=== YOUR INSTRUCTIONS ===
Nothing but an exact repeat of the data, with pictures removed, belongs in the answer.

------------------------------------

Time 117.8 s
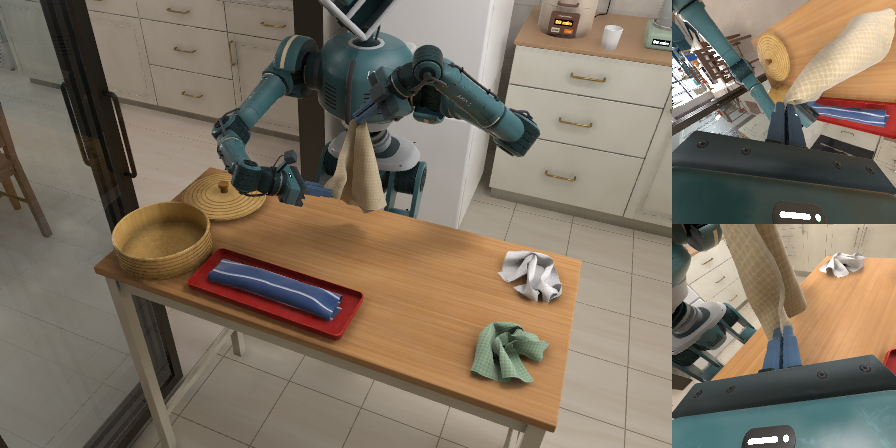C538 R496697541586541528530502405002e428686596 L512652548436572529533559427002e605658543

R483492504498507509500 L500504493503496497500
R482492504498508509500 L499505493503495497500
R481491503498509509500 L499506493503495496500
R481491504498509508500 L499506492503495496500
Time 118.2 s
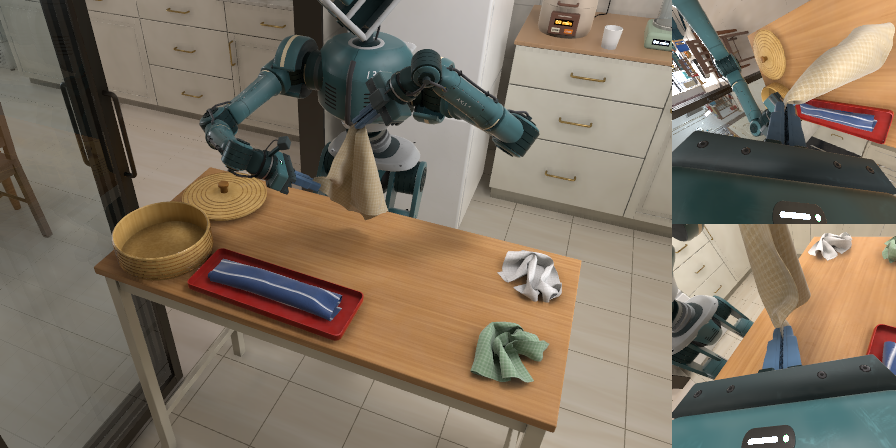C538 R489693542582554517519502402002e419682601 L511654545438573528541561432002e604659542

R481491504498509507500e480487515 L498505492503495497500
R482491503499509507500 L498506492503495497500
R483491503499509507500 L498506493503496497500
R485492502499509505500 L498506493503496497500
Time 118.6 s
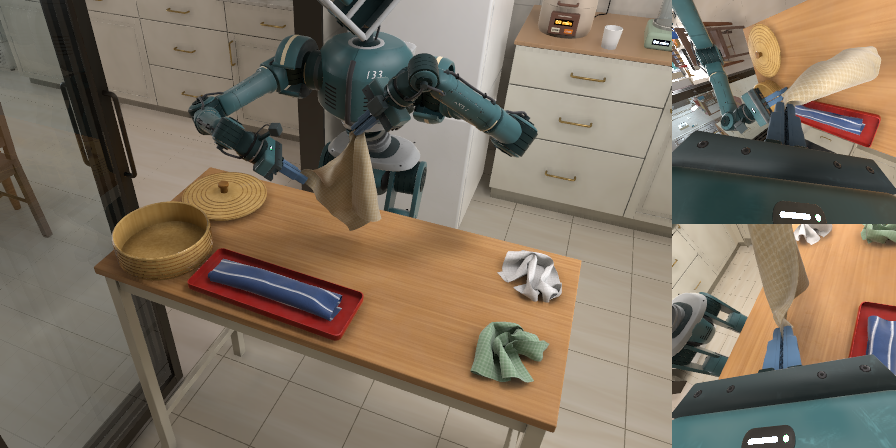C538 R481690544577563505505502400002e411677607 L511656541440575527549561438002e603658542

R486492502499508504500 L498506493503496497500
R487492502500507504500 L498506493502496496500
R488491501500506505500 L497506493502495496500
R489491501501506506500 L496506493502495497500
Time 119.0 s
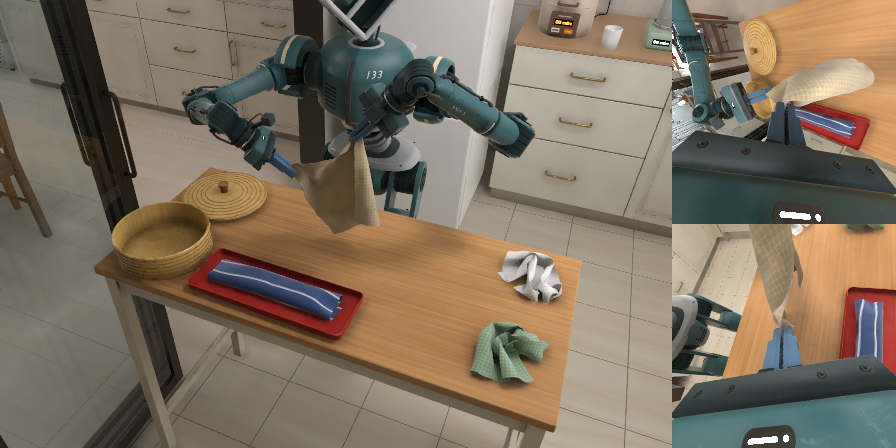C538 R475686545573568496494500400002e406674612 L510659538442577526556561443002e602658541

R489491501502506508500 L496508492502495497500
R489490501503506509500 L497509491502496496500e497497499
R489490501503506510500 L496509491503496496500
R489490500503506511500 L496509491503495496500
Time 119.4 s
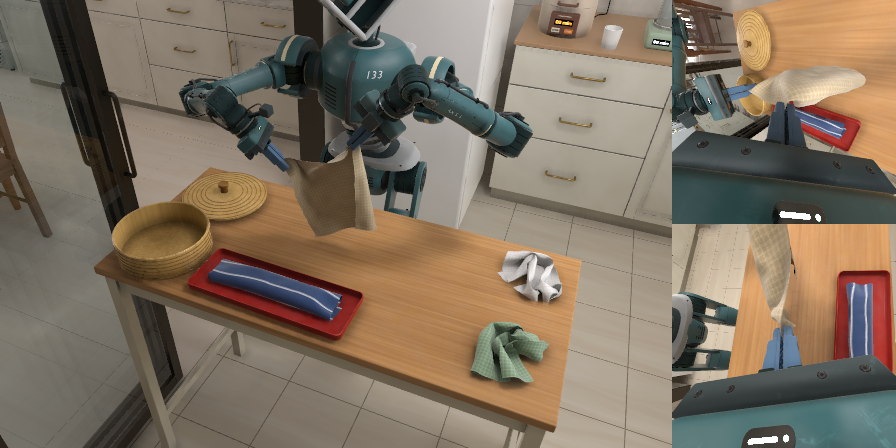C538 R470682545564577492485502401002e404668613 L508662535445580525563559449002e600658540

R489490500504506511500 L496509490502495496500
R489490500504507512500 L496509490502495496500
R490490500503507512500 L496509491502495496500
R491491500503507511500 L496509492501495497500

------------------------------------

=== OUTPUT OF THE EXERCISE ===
Time 117.8 s
C538 R496697541586541528530502405002e428686596 L512652548436572529533559427002e605658543

R483492504498507509500 L500504493503496497500
R482492504498508509500 L499505493503495497500
R481491503498509509500 L499506493503495496500
R481491504498509508500 L499506492503495496500
Time 118.2 s
C538 R489693542582554517519502402002e419682601 L511654545438573528541561432002e604659542

R481491504498509507500e480487515 L498505492503495497500
R482491503499509507500 L498506492503495497500
R483491503499509507500 L498506493503496497500
R485492502499509505500 L498506493503496497500
Time 118.6 s
C538 R481690544577563505505502400002e411677607 L511656541440575527549561438002e603658542

R486492502499508504500 L498506493503496497500
R487492502500507504500 L498506493502496496500
R488491501500506505500 L497506493502495496500
R489491501501506506500 L496506493502495497500
Time 119.0 s
C538 R475686545573568496494500400002e406674612 L510659538442577526556561443002e602658541

R489491501502506508500 L496508492502495497500
R489490501503506509500 L497509491502496496500e497497499
R489490501503506510500 L496509491503496496500
R489490500503506511500 L496509491503495496500
Time 119.4 s
C538 R470682545564577492485502401002e404668613 L508662535445580525563559449002e600658540

R489490500504506511500 L496509490502495496500
R489490500504507512500 L496509490502495496500
R490490500503507512500 L496509491502495496500
R491491500503507511500 L496509492501495497500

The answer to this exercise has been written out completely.